Another Simulation Example
A simple model on the stock return assumes that (i)
\[r_{t+1} := \log \frac{P_{t+1}}{P_t} \sim N(\mu,\sigma^2), \]
where \(r_{t+1}\) is the log-return at Day \(t+1\), \(P_t\) is the stock price at the end of Day \(t\); (ii) \(r_1,r_2,\ldots\) are iid. Simple algebra shows that \[P_{t+1} = P_t e^{r_{t+1}}.\] Applying the above equation repeatedly, we have
\[P_{t+1} = P_{t-1}e^{r_{t+1}} e^{r_t} = \ldots = P_0 e^{r_{t+1}} e^{r_t} \cdots e^{r_1} = P_0 e^{ \sum^{t+1}_{i=1} r_i}.\]
Suppose that the current price of a certain stock \(P_0\) is \(100\), \(\mu = 0.0002\) and \(\sigma = 0.015\). Using simulation, estimate the probability that the price is below $95 at the close of at least one of the next 30 trading days.
2.3 Additional Exercises:
Ex 1
Let \(X \sim N(mean = 2, sd = 1)\), \(Y \sim Exp(rate = 2)\), \(Z \sim Unif(0, 4)\) (continuous uniform distribution on [0,4]). Suppose \(X, Y, Z\) are independent. Estimate \(P(\max(X,Y)>Z)\).

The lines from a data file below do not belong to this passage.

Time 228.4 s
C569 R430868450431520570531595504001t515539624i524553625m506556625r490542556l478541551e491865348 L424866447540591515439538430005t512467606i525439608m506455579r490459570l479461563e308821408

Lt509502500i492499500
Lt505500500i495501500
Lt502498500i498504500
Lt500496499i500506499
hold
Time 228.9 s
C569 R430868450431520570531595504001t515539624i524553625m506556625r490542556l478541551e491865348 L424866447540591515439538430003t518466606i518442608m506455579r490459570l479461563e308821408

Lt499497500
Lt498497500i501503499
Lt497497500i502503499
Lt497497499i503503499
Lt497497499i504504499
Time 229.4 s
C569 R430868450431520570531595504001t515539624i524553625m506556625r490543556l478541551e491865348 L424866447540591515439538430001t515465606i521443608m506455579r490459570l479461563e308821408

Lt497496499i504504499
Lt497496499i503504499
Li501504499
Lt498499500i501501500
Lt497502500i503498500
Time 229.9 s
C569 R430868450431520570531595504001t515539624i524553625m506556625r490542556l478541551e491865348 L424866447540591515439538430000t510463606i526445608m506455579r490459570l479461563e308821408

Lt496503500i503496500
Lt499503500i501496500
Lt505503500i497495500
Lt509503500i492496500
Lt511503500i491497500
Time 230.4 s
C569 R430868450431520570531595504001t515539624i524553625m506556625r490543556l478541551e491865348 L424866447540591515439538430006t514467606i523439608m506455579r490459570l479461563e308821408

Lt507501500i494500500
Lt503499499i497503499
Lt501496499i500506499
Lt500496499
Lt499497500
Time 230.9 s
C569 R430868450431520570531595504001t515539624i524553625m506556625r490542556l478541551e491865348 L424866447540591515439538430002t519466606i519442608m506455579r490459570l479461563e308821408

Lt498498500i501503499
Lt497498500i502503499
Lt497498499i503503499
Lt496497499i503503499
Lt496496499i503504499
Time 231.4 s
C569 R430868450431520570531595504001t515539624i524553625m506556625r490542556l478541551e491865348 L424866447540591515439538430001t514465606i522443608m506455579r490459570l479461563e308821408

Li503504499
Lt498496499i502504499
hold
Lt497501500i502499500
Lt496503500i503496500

Recall the difference between pmax
and max
:
# always try with simple examples when you test the usage of functions
x <- c(1, 2, 3)
y <- c(0, 5, 10)
max(x, y)
## [1] 10
pmax(x, y)
## [1] 1 5 10
Answer:
n <- 100000
x <- rnorm(n, 2, 1)
y <- rexp(n, 2)
z <- runif(n, 0, 4)
mean(pmax(x, y) > z)
## [1] 0.51278
Ex 2
Let \(X \sim N(mean = 2, sd = 1)\), \(Y \sim Exp(rate = 2)\), \(Z \sim Unif(0, 4)\) (continuous uniform distribution on [0,4]). Suppose that \(X, Y, Z\) are independent. Estimate \(P(\min(X,Y)>Z)\).
n <- 100000
x <- rnorm(n, 2, 1)
y <- rexp(n, 2)
z <- runif(n, 0, 4)
mean(pmin(x, y) > z) # what is the difference between pmin and min?
## [1] 0.11386
Ex 3
Let \(X \sim N(mean = 2, sd = 1)\), \(Y \sim Exp(rate = 2)\), \(Z \sim Unif(0, 4)\) (continuous uniform distribution on [0,4]). Suppose that \(X, Y, Z\) are independent. Estimate \(P(X^2 Y>Z)\).
n <- 100000
x <- rnorm(n, 2, 1)
y <- rexp(n, 2)
z <- runif(n, 0, 4)
mean(x ^ 2 * y > z)
## [1] 0.40801
Ex 4
Person \(A\) generates a random variable \(X \sim N(2, 1)\) and Person \(B\) generates a random variable \(Z \sim Unif(0, 4)\). If \(X < Z\), Person \(A\) will discard \(X\) and generate another random variable \(Y \sim Exp(0.5)\). Find the probability that the number generated by \(A\) is greater than that by \(B\).
n <- 100000
greater <- rep(0, n)
for (i in 1:n) {
X <- rnorm(1, 2, 1)
Z <- runif(1, 0, 4)
if (X< Z) {
Y <- rexp(1, rate = 0.5)
greater[i] <- Y > Z
} else {
greater[i] <- 1 # 1 means A's no > B's no
}
}
mean(greater)
## [1] 0.63775
Remark: you may find that the following code gives you almost the same answer. Why?
n <- 100000
x <- rnorm(n, 2, 1)
y <- rexp(n, 0.5)
z <- runif(n, 0, 4)
mean(pmax(x, y) > z)
## [1] 0.63977
We will see additional simulation examples after we talk about some programming in R
There are many important topics that we will not discuss
- algorithms for simulating random variables
- inverse transform
- acceptance rejection
- Markov Chain Monte Carlo
- methods to reduce variance in simulation
- Control variates
- Antithetic variates
- Importance sampling